Every living being has the right to live and pursue life, this is why civilizations have definitions of self-defense. Animals can fight to the death especially because their sustenance depends on the food chain. For humans, we have consciousness and as a byproduct we have free will.
Free will is important but nobody has the right to take away another person’s life and everyone has the right to defend themselves. Just as we have the right to defend our life, we also must be responsible for our life and that means we have to get our food, shelter, clothing taken care of ourselves. Unless we are children, old, disabled, or otherwise lacking in ability, we must be self-reliant instead of relying on others.
In historical depictions of famine there is no civility. People resort to fighting, stealing, and even cannibalism. The Four Horsemen Of The Apocalypse also features the black rider of famine, it literally is one of the factors of the apocalypse. In famine civilizations break down.
Why would that be? Probably because the right to self defense and the right to pursue life conflict with one another. When there is limited food and other people’s pursuit of their lifeline is equivalent to theft of my lifeline, what other option is there but to fight?
I haven’t experienced famine. But that’s because my parents and grandparents did. The tremendous amount of physical and psychological suffering that famine brings warps your life experience and karma so you never, ever repeat it again. This is why as a child of immigrants I have all these food habits that seem ridiculous in 2025.
My father can never leave any food behind. He may have a nasty indigestion later but he just can’t fathom how a person can leave food behind. He also has no preference for food because to him, anything edible is better than the frostbitten starvation he experienced in his childhood winter days.
I have experience with eating disorders and again, I haven’t even experienced famine nor have I experienced an extended period of financial hardship to the point I can’t feed myself. But karma is persistent and it’s always working even when I’m not.
So, being psychologically food-scarce in 2025. Is it really that ridiculous?
In the olden olden past, famines were a result of natural catastrophe and ecosystem changes that actually blocked food production. In recent times famine is driven by humans whether it be through wars, blockades, or systemic inefficiencies in the distribution of food. This is the case for Gaza, Sudan, Burma, and more.
The Irish Great Famine, The Great Leap Forward Movement, 1990s North Korean Famine, Bengali Famine, these are some of the recent famines that predate the current famines listed above. In all of these cases there are people not too far from the famished having a superfluous amount of food. It’s not because of the lack of food; it’s a systemic deprivation of food.
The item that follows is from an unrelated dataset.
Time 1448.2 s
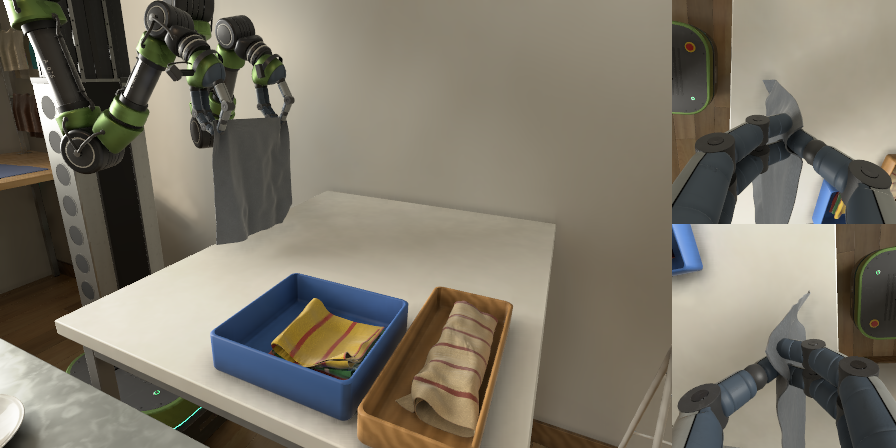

As we live in this world together with people who systemically deprive food and people who are starving as a result, it’s easy to feel defeated and angry about the situation. I sympathize with that as well. But interference in times like this unfortunately can give arising to a deeper tragedy.
Suppose a man is resolving a disagreement with his wife. Who’s in the right? Who’s in the wrong? Depending on who you relate to, one person may seem right or wrong. Everybody has a contextualizing backstory that makes them right and others wrong. You see this every day on subreddits related to relationships.
But what about resolving a disagreement about technical choices at a startup? There is no right or wrong answer, but depending on the engineer’s experience it may seem like there is a strongly right or wrong answer. In matters like software engineering where it’s so far removed from people’s primary needs, there can be fights and disputes because we get so invested about our viewpoints.
What I’m trying to establish here is, people have the potential to fight over literally anything. People fight about which fictional character would be the strongest. So if people can fight about arbitrary things, it makes sense that they fight about real things that impact their lives.
It would be best if we could prevent all countries from fighting with one another. But this kind of mindset is exactly why we have a divided Korea, the political history of South America, the middle east, and Africa. Big, powerful countries who play policing roles enforce their agenda and ideology onto disputes that need to be resolved by the actual people at stake.
As we look at the history of all the major nations in the world today, they all had more or less inter-ethnic or inter-religious/inter-cultural conflicts over a certain area of the world. But practically all of the modern conflicts are the result of foreign interference.
It breaks my heart that there are people starving. It further breaks my heart to know that we throw away 1.3 BILLION TONS of food every year. Many countries and jurisdictions store food for emergencies, but they can’t release it when the food is about to expire because that will negatively impact the agricultural market. So it just… Goes to waste.
This reality of how food is inequitably distributed, I’m at a loss of words in describing how I feel. But I can’t simply point fingers as an individual and expect that inter-national, inter-ethnic, inter-religious disputes be settled.
This doesn’t mean we should stop trying, stop amplifying the voices of those who are fighting inside. It’s important to consider that our efforts toward peace and our efforts toward eradication of hunger can go hand in hand. We need to complement the amplification of voices with ACTUAL FEEDING of people.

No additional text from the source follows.